Department of Computer Bioscience, Nagahama Institute of Bio-science and Technology, Nagahama, Shiga-pref, Japan.
PLoS One. 2013;8(2):e57684. doi: 10.1371/journal.pone.0057684. Epub 2013 Feb 27.
A large number of nucleotide sequences of various pathogens are available in public databases. The growth of the datasets has resulted in an enormous increase in computational costs. Moreover, due to differences in surveillance activities, the number of sequences found in databases varies from one country to another and from year to year. Therefore, it is important to study resampling methods to reduce the sampling bias. A novel algorithm-called the closest-neighbor trimming method-that resamples a given number of sequences from a large nucleotide sequence dataset was proposed. The performance of the proposed algorithm was compared with other algorithms by using the nucleotide sequences of human H3N2 influenza viruses. We compared the closest-neighbor trimming method with the naive hierarchical clustering algorithm and [Formula: see text]-medoids clustering algorithm. Genetic information accumulated in public databases contains sampling bias. The closest-neighbor trimming method can thin out densely sampled sequences from a given dataset. Since nucleotide sequences are among the most widely used materials for life sciences, we anticipate that our algorithm to various datasets will result in reducing sampling bias.

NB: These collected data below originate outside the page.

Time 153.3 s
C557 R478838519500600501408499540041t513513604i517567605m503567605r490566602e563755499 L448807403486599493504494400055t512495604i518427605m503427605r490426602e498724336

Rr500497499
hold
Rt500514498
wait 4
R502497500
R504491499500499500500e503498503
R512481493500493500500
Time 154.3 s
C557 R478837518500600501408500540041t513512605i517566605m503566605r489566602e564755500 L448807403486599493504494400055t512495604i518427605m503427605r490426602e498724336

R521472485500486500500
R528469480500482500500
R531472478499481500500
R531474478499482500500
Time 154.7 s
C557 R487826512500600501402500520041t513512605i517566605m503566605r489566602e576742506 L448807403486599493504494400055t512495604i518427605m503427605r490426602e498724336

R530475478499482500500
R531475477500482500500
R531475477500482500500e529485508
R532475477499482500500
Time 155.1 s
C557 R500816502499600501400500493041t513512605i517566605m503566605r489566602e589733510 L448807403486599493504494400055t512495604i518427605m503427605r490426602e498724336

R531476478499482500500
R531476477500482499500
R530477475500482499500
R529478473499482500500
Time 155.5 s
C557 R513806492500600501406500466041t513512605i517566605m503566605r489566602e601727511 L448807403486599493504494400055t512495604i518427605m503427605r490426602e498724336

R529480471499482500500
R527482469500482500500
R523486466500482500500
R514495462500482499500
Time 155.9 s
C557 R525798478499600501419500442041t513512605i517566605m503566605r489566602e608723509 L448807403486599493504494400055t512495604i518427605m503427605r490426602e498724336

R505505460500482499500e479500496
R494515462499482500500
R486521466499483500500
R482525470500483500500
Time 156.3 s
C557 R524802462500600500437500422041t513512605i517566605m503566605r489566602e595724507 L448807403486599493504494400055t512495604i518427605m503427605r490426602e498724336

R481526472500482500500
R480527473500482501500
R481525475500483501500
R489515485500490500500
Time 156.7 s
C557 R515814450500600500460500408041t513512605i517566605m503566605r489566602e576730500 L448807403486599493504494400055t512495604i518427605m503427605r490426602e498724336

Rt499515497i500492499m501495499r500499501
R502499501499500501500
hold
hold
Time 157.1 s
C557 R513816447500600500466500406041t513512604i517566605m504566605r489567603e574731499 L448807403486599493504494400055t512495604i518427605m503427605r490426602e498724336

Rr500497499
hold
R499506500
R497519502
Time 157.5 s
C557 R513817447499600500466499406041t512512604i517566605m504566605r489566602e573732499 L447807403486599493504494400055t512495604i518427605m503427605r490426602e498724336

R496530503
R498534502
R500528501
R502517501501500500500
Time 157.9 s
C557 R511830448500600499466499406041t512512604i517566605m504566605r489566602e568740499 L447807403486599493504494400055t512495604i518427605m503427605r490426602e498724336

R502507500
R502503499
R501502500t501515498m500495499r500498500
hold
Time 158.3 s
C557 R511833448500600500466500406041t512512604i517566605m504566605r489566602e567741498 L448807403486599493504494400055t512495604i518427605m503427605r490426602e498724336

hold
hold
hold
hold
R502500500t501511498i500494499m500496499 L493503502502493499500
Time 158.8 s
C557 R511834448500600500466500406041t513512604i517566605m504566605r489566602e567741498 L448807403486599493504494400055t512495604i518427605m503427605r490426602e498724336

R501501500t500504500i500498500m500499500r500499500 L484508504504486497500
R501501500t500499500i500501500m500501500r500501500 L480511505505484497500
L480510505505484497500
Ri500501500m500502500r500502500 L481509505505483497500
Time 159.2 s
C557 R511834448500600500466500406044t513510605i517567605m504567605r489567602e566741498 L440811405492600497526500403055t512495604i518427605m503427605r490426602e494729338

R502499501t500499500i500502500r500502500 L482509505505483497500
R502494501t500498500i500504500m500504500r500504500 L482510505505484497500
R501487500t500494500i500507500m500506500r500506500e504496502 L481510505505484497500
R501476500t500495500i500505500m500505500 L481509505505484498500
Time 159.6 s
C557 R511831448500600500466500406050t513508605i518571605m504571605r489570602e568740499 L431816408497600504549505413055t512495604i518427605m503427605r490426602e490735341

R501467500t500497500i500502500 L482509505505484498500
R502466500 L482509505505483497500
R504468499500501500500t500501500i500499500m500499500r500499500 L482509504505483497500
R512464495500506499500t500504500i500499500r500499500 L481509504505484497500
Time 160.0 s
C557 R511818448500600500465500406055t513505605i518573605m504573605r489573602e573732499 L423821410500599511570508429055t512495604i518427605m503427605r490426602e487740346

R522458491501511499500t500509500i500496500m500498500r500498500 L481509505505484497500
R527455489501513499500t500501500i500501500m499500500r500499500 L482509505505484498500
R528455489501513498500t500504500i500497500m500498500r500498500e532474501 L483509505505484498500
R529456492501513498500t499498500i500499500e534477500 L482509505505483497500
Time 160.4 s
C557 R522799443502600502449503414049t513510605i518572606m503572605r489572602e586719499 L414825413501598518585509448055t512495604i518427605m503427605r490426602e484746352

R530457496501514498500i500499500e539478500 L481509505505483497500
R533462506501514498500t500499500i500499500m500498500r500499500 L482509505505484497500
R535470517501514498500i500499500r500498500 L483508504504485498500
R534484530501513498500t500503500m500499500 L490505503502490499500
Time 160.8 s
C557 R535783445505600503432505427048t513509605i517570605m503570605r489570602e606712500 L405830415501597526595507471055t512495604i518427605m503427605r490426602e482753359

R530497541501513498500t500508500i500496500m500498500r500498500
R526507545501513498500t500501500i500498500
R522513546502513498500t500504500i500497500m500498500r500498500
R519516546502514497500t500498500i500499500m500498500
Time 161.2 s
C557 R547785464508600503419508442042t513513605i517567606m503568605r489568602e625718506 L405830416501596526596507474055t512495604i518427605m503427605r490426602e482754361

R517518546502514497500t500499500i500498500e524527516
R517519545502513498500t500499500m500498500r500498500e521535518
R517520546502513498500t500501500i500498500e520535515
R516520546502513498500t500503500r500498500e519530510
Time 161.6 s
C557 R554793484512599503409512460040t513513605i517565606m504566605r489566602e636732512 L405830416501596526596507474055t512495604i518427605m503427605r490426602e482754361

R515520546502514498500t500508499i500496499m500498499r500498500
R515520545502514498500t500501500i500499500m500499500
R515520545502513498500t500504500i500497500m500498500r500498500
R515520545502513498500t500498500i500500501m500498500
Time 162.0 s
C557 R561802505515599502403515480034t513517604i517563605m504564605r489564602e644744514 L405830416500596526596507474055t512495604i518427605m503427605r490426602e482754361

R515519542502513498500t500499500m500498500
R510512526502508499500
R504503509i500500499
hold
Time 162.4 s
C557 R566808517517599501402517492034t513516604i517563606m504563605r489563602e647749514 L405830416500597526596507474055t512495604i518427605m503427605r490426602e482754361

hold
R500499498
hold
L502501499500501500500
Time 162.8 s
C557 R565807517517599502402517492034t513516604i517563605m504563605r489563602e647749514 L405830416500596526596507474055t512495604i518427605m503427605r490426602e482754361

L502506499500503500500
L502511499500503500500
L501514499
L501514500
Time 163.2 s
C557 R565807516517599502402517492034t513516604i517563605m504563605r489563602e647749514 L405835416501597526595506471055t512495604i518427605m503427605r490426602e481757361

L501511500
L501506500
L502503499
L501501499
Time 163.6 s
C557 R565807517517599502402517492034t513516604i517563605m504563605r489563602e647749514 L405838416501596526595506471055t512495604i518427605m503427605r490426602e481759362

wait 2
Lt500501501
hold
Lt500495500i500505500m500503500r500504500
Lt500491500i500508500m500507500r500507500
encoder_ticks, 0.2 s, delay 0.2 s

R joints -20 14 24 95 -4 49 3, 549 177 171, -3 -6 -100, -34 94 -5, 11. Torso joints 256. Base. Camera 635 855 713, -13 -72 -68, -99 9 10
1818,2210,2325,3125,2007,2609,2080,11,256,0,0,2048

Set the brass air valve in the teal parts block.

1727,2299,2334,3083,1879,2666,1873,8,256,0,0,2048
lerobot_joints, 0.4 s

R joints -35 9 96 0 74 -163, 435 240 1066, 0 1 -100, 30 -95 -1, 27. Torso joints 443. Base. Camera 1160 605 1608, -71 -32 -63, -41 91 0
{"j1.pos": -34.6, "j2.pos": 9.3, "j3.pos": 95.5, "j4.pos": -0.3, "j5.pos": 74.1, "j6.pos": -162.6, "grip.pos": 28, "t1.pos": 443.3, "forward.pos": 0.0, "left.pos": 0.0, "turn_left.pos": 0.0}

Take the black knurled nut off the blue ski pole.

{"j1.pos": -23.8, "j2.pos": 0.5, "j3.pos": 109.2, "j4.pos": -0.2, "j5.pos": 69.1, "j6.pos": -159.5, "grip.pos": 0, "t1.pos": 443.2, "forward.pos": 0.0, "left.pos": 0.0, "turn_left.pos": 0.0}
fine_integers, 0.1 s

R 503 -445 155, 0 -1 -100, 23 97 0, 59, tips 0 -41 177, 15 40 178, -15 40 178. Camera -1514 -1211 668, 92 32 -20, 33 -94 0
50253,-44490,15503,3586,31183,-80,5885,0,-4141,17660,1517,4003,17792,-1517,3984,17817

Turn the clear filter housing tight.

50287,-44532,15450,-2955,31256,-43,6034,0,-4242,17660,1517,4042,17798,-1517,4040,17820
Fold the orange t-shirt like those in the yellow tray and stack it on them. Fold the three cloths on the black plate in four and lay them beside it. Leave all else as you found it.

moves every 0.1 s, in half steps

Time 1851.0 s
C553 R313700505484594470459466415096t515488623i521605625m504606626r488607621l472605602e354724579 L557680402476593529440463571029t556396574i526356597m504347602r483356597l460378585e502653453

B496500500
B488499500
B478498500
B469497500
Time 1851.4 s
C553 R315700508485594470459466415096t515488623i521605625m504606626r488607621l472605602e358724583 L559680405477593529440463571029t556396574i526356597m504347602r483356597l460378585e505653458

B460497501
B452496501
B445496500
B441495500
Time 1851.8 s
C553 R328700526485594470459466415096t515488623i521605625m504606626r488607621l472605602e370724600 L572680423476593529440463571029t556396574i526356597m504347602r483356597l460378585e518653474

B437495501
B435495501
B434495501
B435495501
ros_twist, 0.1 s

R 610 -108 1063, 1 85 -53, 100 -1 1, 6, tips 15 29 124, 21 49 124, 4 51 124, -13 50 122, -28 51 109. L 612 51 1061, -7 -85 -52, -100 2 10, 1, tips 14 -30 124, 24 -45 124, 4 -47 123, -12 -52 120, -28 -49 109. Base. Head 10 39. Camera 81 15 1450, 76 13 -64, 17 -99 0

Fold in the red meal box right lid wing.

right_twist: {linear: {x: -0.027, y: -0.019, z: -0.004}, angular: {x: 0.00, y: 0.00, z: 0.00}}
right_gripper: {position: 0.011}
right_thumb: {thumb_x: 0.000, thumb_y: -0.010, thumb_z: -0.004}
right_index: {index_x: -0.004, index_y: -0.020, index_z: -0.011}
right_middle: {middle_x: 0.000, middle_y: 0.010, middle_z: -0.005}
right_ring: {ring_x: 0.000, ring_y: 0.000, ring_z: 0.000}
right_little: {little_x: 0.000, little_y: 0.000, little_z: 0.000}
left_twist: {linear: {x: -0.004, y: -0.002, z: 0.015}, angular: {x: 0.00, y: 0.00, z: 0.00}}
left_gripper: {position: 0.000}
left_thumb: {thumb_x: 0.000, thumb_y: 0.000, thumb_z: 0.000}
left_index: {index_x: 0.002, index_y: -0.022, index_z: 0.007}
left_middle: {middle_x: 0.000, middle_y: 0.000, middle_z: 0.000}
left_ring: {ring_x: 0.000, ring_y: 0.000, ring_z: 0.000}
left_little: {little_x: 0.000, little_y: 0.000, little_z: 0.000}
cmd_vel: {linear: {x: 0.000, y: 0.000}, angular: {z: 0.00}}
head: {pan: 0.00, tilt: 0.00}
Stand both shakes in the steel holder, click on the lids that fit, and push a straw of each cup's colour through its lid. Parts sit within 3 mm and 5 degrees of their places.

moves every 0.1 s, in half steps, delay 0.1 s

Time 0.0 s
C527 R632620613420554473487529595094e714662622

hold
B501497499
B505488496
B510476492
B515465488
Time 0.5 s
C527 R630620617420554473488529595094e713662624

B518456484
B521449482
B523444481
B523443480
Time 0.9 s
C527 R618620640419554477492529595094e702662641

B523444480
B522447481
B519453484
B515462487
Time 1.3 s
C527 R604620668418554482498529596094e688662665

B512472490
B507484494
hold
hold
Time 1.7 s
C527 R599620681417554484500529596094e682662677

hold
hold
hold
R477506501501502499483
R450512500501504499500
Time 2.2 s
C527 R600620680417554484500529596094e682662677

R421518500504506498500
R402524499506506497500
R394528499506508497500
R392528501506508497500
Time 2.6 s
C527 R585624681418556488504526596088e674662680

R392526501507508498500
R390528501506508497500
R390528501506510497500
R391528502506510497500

大量的各种病原体的核苷酸序列可在公共数据库中获得。数据集的增长导致计算成本的大量增加。此外,由于监测活动的差异,数据库中发现的序列数量因国家和年份而异。因此,研究重采样方法以减少采样偏差是很重要的。提出了一种新的算法,称为最近邻修剪方法,该方法可以从大型核苷酸序列数据集中随机抽取给定数量的序列。通过使用人 H3N2 流感病毒的核苷酸序列,将所提出的算法的性能与其他算法进行了比较。我们将最近邻修剪方法与朴素层次聚类算法和[Formula: see text]-medoids 聚类算法进行了比较。公共数据库中积累的遗传信息包含采样偏差。最近邻修剪方法可以从给定的数据集中剔除密集采样的序列。由于核苷酸序列是生命科学中最广泛使用的材料之一,我们预计我们的算法将应用于各种数据集,从而减少采样偏差。